The absence of visible new ventures from a group of researchers with Colossus-scale training experience is unusual enough to be worth explaining. Three possibilities: non-competes that restrict competitive AI work for a defined period; a deliberate low profile while building something not yet ready to announce; or quiet absorption into Anthropic, OpenAI, or Google without public announcements. None of these possibilities has been ruled out. The question — where did the researchers who trained Grok at scale actually go? — remains unanswered three months after the last departure.

Whether the bet is right

Musk's current thesis is explicit: distribution (X platform, 500M+ users, SuperGrok subscription) substitutes for research leadership. Grok 4.3 sits at approximately 75% on SWE-Bench Pro — below Claude Fable 5 (80.3%, currently suspended) and Opus 4.8 (leading the Artificial Analysis overall index). On frontier benchmarks, Grok is a budget alternative, not a leader.

The Cursor acquisition bets that product execution can close the gap that research talent did not. Milich and Ginsberg have until September 2026 to ship Grok Computer — a full agentic coding and computer-control product — before Anthropic's Fable 5 suspension resolves and before OpenAI ships GPT-5.6. If Grok Computer ships on time and performs, Musk's thesis is that 500M users in a platform they already use for everything else will adopt an "good enough" coding tool before they try a slightly better one from Anthropic.

I think this thesis is coherent but fragile. The distribution advantage of X is real for consumer adoption; it is much less clear for enterprise engineering teams, who evaluate coding tools on performance benchmarks and switch costs, not platform convenience. Claude Code's adoption in enterprise contexts happened despite it not being the default in any platform — because engineering teams will go out of their way for a tool that makes them measurably faster. If Grok Computer ships and benchmarks below Claude Code or Codex, the X platform distribution advantage does not help.

The September 2026 target and the Fable 5 suspension window are the same window. Musk knows this.

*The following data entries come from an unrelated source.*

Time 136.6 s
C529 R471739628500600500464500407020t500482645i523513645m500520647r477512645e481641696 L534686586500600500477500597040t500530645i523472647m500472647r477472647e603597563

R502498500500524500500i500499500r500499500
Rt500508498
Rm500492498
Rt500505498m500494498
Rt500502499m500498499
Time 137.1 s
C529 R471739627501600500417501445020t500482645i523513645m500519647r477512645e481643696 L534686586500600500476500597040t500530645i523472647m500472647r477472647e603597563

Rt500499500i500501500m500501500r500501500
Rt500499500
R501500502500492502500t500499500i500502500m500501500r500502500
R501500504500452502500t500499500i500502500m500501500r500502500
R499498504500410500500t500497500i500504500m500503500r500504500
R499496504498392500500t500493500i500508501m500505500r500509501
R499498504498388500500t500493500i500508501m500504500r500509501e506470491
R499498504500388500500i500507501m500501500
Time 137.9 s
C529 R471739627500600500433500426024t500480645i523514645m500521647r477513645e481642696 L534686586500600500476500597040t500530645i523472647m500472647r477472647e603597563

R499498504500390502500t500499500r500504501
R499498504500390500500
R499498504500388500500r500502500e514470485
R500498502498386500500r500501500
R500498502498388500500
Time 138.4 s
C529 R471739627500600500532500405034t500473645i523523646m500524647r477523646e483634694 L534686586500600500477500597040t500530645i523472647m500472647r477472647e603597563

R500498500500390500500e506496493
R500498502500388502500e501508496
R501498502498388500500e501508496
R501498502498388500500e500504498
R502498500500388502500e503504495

The question is whether Cursor's founders can build in four months what xAI's founding research team could not build in two years.

What Colossus is actually for now

One underexamined consequence of the SpaceX-xAI merger: Colossus — 200,000+ H100/H200 GPUs, one of the largest AI compute clusters in the world — is now a SpaceX asset. SpaceX entered the AI infrastructure market immediately after its IPO. The Cursor acquisition added engineering talent. Colossus adds compute.

SpaceX is now positioned as a vertically integrated AI company: compute infrastructure (Colossus), AI product (Grok), distribution channel (X platform), and product engineering talent (Cursor). Whether that vertical stack, assembled through acquisition and absorption rather than organic research, can compete with labs that built each of those pieces from within is the 18-month question.

The founding team that built Grok from a standing start is gone. The founding team that built Cursor is in charge of rebuilding what they left behind. Musk's $60 billion bet is that the second group understands the problem the first group failed to solve.